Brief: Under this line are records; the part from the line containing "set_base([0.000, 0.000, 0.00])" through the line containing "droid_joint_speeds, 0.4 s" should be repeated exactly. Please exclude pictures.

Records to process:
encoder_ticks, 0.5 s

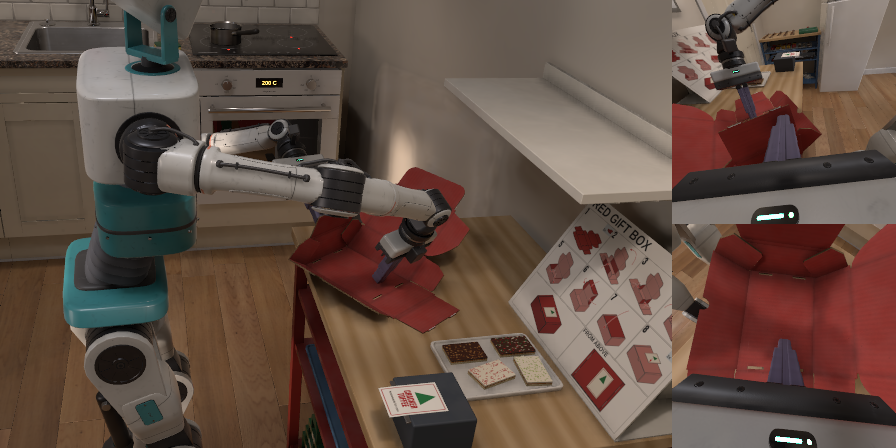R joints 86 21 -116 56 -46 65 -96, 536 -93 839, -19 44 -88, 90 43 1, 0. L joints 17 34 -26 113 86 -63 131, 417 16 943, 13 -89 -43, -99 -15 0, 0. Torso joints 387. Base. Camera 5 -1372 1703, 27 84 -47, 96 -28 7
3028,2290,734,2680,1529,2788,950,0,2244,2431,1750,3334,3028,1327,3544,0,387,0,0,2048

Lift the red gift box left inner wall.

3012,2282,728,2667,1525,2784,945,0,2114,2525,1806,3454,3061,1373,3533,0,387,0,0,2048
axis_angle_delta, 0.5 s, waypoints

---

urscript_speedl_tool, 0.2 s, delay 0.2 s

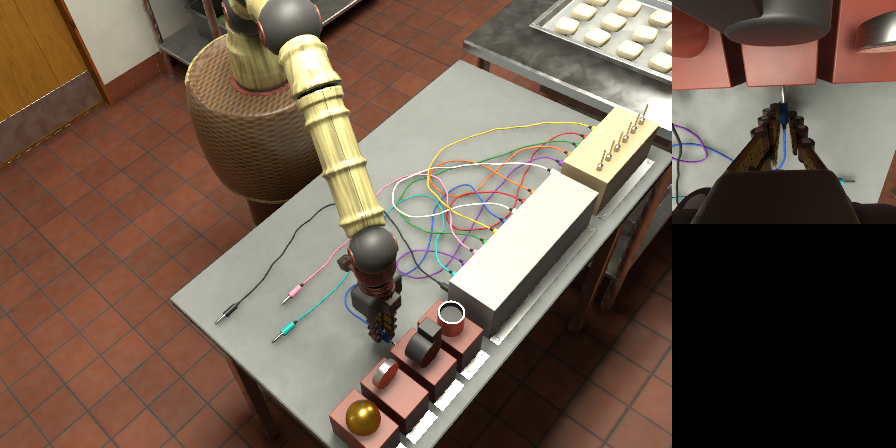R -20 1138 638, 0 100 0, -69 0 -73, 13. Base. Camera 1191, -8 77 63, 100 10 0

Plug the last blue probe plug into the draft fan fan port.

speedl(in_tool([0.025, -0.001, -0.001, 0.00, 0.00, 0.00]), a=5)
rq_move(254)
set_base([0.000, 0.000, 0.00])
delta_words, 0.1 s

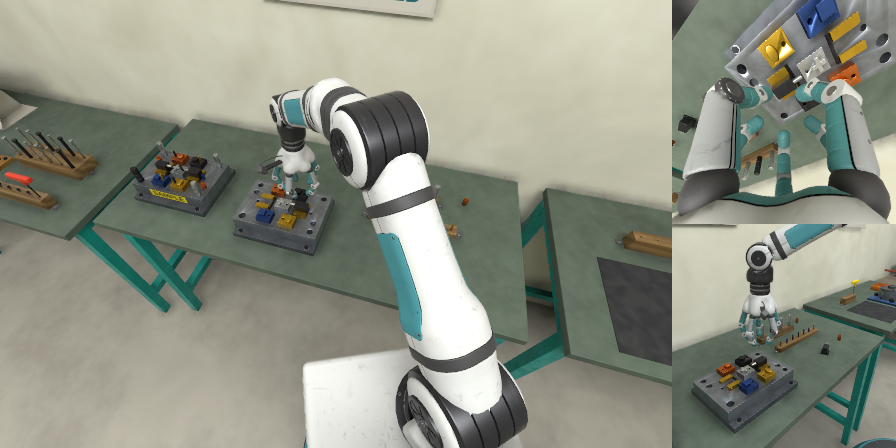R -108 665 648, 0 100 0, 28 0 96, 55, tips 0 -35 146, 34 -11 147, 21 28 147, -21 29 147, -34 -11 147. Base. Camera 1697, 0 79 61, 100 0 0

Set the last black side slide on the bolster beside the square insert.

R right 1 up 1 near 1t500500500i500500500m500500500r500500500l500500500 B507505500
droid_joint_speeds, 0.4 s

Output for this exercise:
set_base([0.000, 0.000, 0.00])
delta_words, 0.1 s

R -108 665 648, 0 100 0, 28 0 96, 55, tips 0 -35 146, 34 -11 147, 21 28 147, -21 29 147, -34 -11 147. Base. Camera 1697, 0 79 61, 100 0 0

Set the last black side slide on the bolster beside the square insert.

R right 1 up 1 near 1t500500500i500500500m500500500r500500500l500500500 B507505500
droid_joint_speeds, 0.4 s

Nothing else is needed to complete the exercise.